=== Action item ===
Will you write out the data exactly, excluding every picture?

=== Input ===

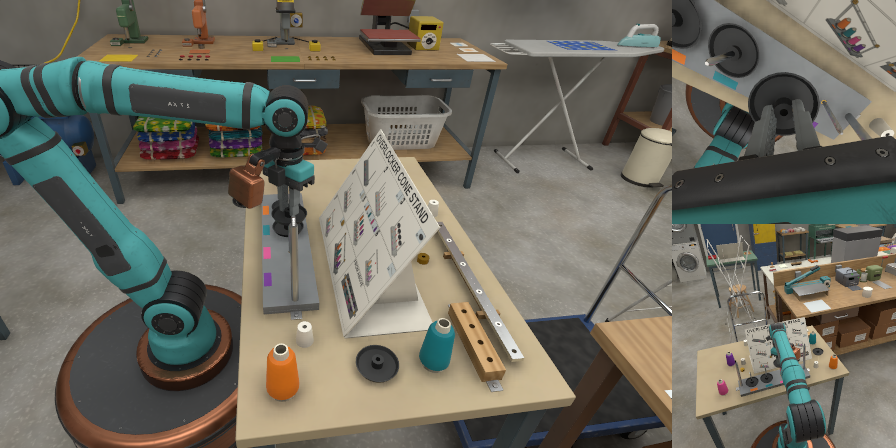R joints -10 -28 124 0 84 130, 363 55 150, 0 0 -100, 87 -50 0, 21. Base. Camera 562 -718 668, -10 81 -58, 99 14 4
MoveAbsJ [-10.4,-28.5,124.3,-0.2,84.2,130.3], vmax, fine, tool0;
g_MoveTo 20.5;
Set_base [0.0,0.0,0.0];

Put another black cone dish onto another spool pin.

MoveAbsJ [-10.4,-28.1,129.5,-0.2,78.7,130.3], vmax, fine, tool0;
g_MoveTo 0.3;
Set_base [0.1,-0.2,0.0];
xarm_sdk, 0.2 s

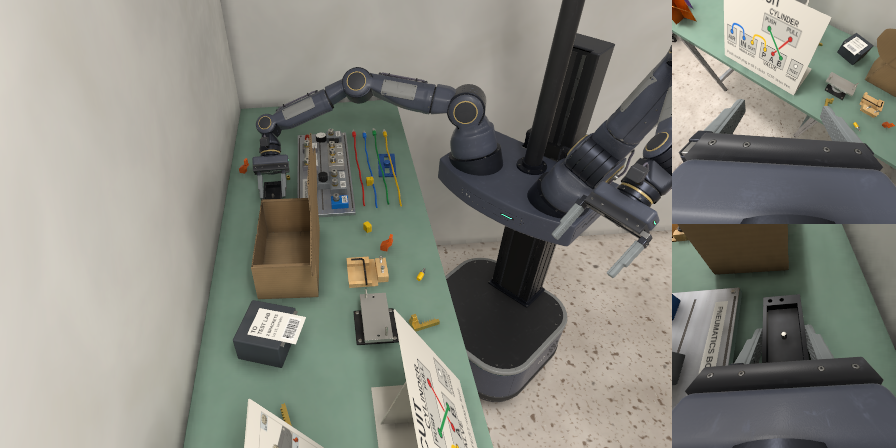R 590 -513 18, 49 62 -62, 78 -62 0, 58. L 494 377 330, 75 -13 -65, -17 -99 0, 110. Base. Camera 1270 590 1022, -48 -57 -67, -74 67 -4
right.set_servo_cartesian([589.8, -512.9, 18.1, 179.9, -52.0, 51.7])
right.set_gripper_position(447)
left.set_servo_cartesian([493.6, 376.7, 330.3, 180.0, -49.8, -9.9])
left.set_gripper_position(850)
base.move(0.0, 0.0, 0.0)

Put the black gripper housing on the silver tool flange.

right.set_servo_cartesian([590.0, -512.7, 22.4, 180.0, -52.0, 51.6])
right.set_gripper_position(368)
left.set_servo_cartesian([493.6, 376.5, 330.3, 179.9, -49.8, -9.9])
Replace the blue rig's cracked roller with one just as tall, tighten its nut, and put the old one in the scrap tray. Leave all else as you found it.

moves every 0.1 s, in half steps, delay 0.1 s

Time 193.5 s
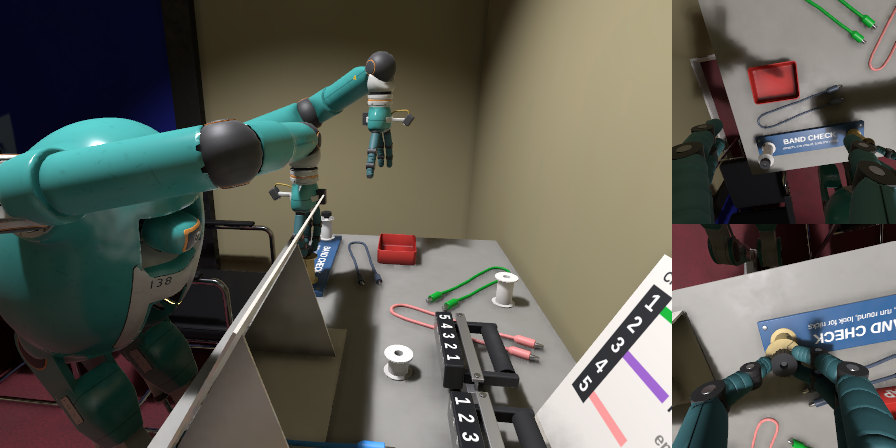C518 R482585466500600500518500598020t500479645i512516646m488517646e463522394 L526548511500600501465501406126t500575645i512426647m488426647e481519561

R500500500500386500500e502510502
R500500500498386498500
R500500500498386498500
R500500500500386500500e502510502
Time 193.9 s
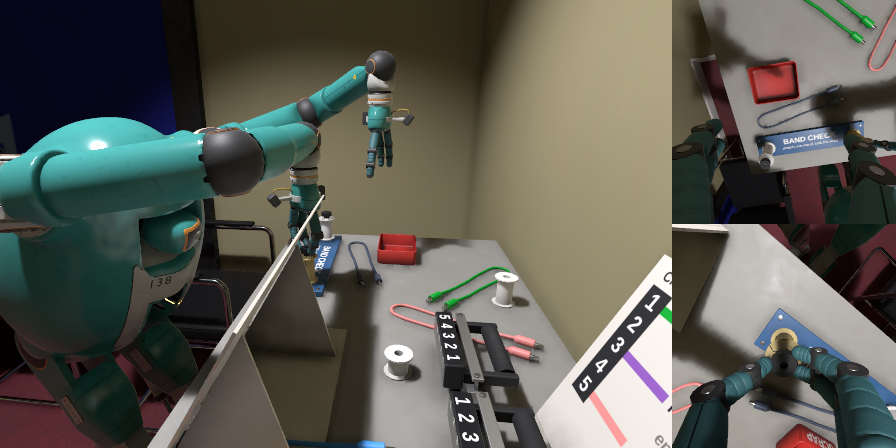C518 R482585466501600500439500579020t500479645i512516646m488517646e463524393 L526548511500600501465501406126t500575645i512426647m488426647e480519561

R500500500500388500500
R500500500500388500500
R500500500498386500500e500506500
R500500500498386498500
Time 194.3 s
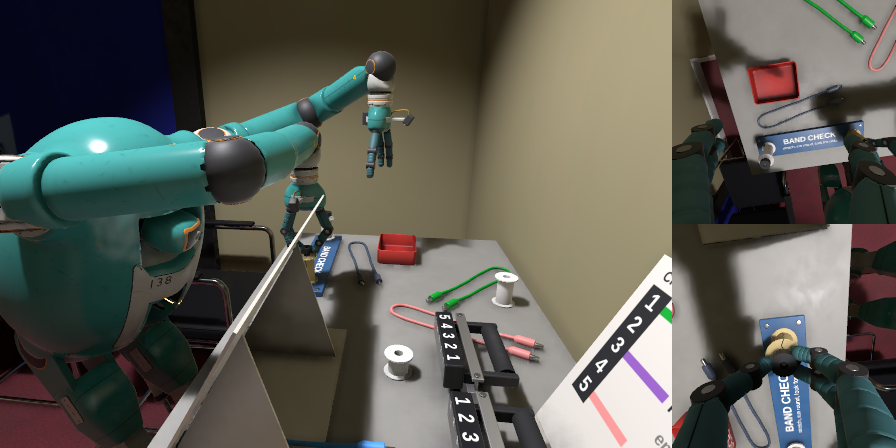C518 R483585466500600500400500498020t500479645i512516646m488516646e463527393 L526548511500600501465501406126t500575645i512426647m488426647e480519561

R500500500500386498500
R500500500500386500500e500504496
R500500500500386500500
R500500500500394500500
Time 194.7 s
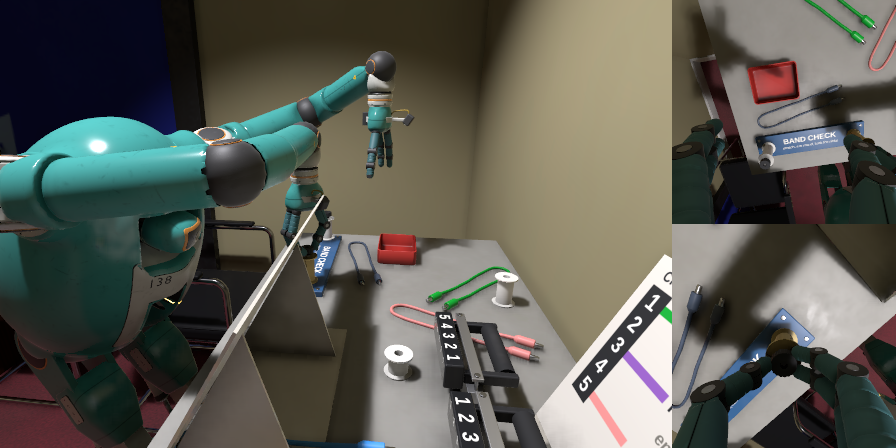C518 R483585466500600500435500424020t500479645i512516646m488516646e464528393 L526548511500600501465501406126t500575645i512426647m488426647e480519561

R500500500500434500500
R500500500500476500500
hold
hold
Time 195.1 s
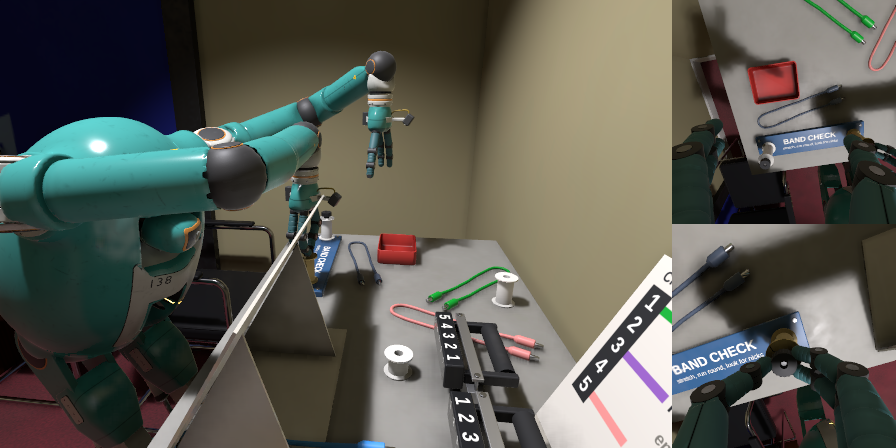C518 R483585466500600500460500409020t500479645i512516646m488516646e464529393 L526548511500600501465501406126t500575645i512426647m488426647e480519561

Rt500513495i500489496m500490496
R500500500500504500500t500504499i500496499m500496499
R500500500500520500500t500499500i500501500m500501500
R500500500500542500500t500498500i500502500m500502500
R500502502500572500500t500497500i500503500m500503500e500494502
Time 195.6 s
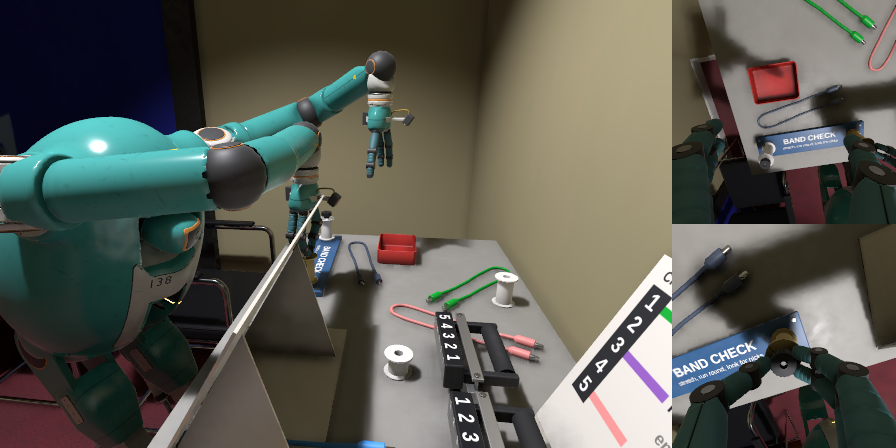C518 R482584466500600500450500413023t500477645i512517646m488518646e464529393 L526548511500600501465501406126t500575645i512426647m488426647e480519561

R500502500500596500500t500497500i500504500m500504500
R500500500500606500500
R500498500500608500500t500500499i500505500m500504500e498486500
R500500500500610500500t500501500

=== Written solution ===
R joints -10 -28 124 0 84 130, 363 55 150, 0 0 -100, 87 -50 0, 21. Base. Camera 562 -718 668, -10 81 -58, 99 14 4
MoveAbsJ [-10.4,-28.5,124.3,-0.2,84.2,130.3], vmax, fine, tool0;
g_MoveTo 20.5;
Set_base [0.0,0.0,0.0];

Put another black cone dish onto another spool pin.

MoveAbsJ [-10.4,-28.1,129.5,-0.2,78.7,130.3], vmax, fine, tool0;
g_MoveTo 0.3;
Set_base [0.1,-0.2,0.0];
xarm_sdk, 0.2 s

R 590 -513 18, 49 62 -62, 78 -62 0, 58. L 494 377 330, 75 -13 -65, -17 -99 0, 110. Base. Camera 1270 590 1022, -48 -57 -67, -74 67 -4
right.set_servo_cartesian([589.8, -512.9, 18.1, 179.9, -52.0, 51.7])
right.set_gripper_position(447)
left.set_servo_cartesian([493.6, 376.7, 330.3, 180.0, -49.8, -9.9])
left.set_gripper_position(850)
base.move(0.0, 0.0, 0.0)

Put the black gripper housing on the silver tool flange.

right.set_servo_cartesian([590.0, -512.7, 22.4, 180.0, -52.0, 51.6])
right.set_gripper_position(368)
left.set_servo_cartesian([493.6, 376.5, 330.3, 179.9, -49.8, -9.9])
Replace the blue rig's cracked roller with one just as tall, tighten its nut, and put the old one in the scrap tray. Leave all else as you found it.

moves every 0.1 s, in half steps, delay 0.1 s

Time 193.5 s
C518 R482585466500600500518500598020t500479645i512516646m488517646e463522394 L526548511500600501465501406126t500575645i512426647m488426647e481519561

R500500500500386500500e502510502
R500500500498386498500
R500500500498386498500
R500500500500386500500e502510502
Time 193.9 s
C518 R482585466501600500439500579020t500479645i512516646m488517646e463524393 L526548511500600501465501406126t500575645i512426647m488426647e480519561

R500500500500388500500
R500500500500388500500
R500500500498386500500e500506500
R500500500498386498500
Time 194.3 s
C518 R483585466500600500400500498020t500479645i512516646m488516646e463527393 L526548511500600501465501406126t500575645i512426647m488426647e480519561

R500500500500386498500
R500500500500386500500e500504496
R500500500500386500500
R500500500500394500500
Time 194.7 s
C518 R483585466500600500435500424020t500479645i512516646m488516646e464528393 L526548511500600501465501406126t500575645i512426647m488426647e480519561

R500500500500434500500
R500500500500476500500
hold
hold
Time 195.1 s
C518 R483585466500600500460500409020t500479645i512516646m488516646e464529393 L526548511500600501465501406126t500575645i512426647m488426647e480519561

Rt500513495i500489496m500490496
R500500500500504500500t500504499i500496499m500496499
R500500500500520500500t500499500i500501500m500501500
R500500500500542500500t500498500i500502500m500502500
R500502502500572500500t500497500i500503500m500503500e500494502
Time 195.6 s
C518 R482584466500600500450500413023t500477645i512517646m488518646e464529393 L526548511500600501465501406126t500575645i512426647m488426647e480519561

R500502500500596500500t500497500i500504500m500504500
R500500500500606500500
R500498500500608500500t500500499i500505500m500504500e498486500
R500500500500610500500t500501500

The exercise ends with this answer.